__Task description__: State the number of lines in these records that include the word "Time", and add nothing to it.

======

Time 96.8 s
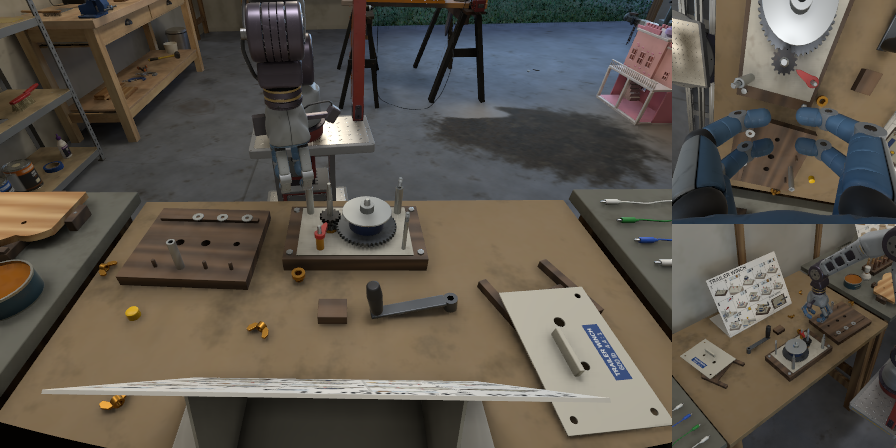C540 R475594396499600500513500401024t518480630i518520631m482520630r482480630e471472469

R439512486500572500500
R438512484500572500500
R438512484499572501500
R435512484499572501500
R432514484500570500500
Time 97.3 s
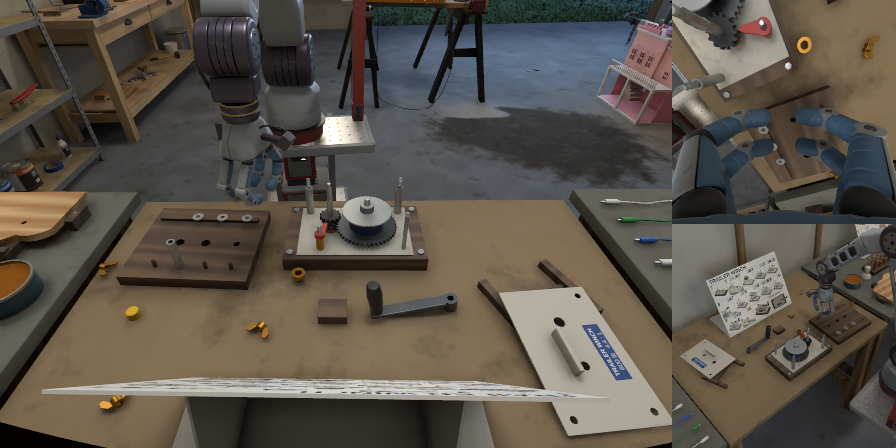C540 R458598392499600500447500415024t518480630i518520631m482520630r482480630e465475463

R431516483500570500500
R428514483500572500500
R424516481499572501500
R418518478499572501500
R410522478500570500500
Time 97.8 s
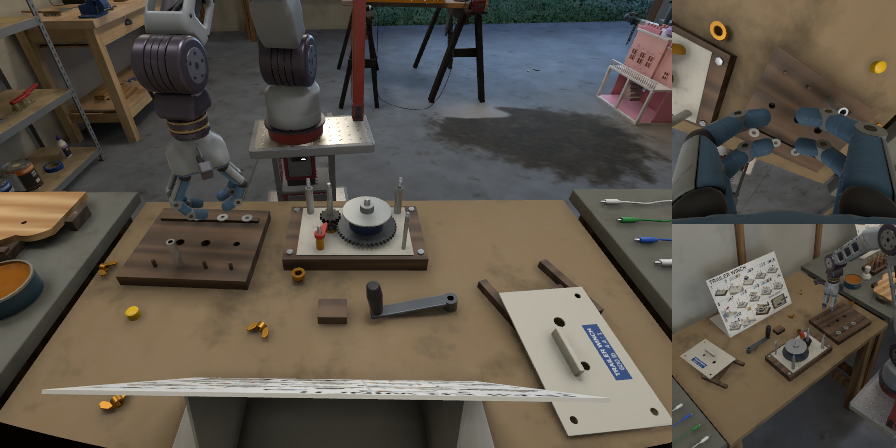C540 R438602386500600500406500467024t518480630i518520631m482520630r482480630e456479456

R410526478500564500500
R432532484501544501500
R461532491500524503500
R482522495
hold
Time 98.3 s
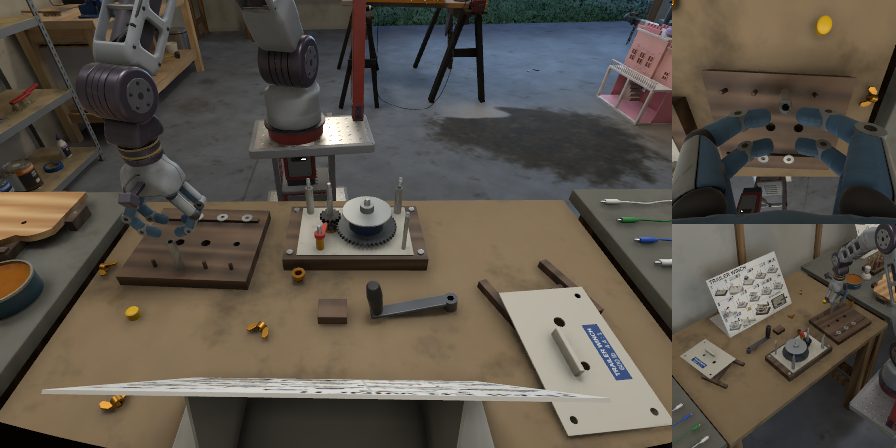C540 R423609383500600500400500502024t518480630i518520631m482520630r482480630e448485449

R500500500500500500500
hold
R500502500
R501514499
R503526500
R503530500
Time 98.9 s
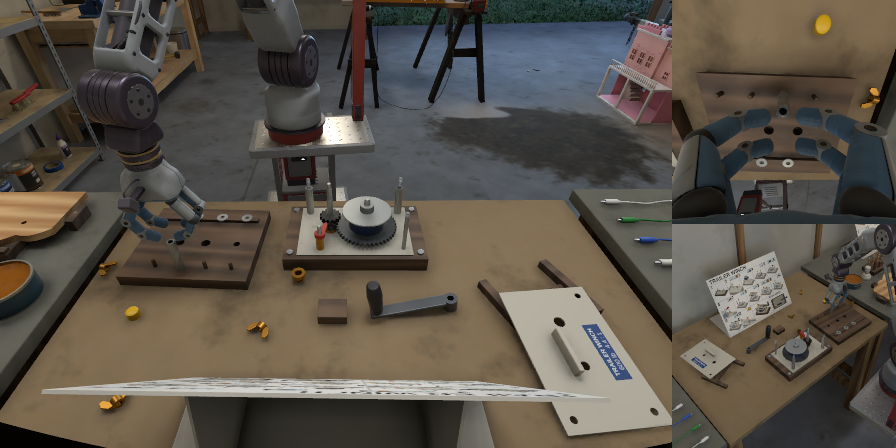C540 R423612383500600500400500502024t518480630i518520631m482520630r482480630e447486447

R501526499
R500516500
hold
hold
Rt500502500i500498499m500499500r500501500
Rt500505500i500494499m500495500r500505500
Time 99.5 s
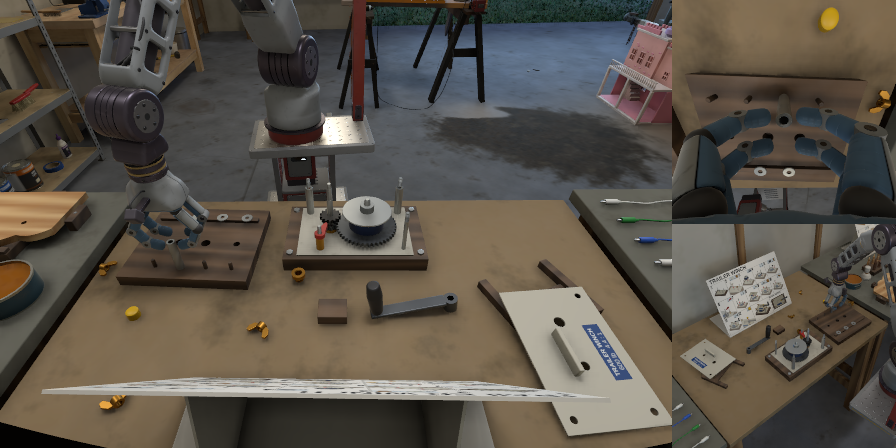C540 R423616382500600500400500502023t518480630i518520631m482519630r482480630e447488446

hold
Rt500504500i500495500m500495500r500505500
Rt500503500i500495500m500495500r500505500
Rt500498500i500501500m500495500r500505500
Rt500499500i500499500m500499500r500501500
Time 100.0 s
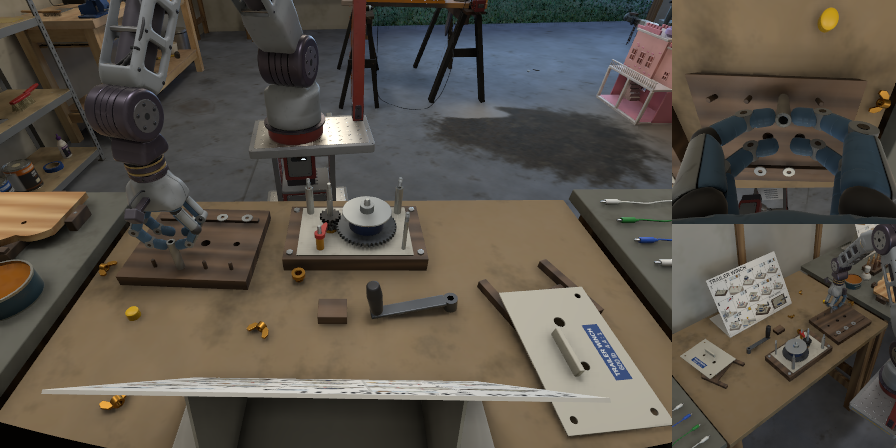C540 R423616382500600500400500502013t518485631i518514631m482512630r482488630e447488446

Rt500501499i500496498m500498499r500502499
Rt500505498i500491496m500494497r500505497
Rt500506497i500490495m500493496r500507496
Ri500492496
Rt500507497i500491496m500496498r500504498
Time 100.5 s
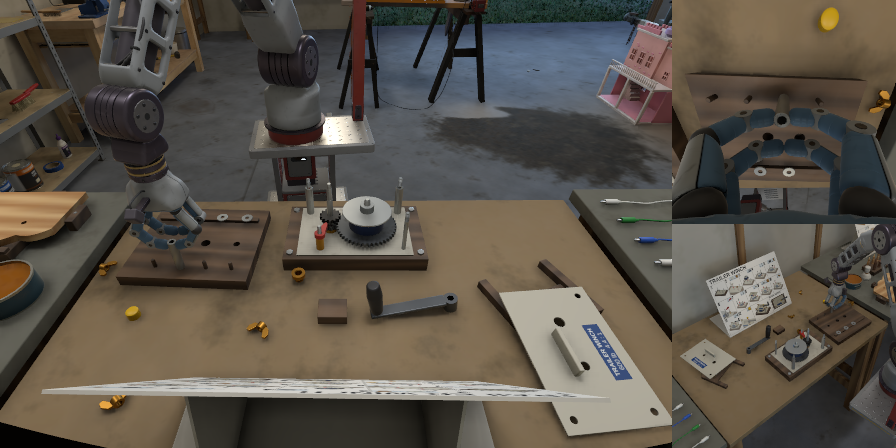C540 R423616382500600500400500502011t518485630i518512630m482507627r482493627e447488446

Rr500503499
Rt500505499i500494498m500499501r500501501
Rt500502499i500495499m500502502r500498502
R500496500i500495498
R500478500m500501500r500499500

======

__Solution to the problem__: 8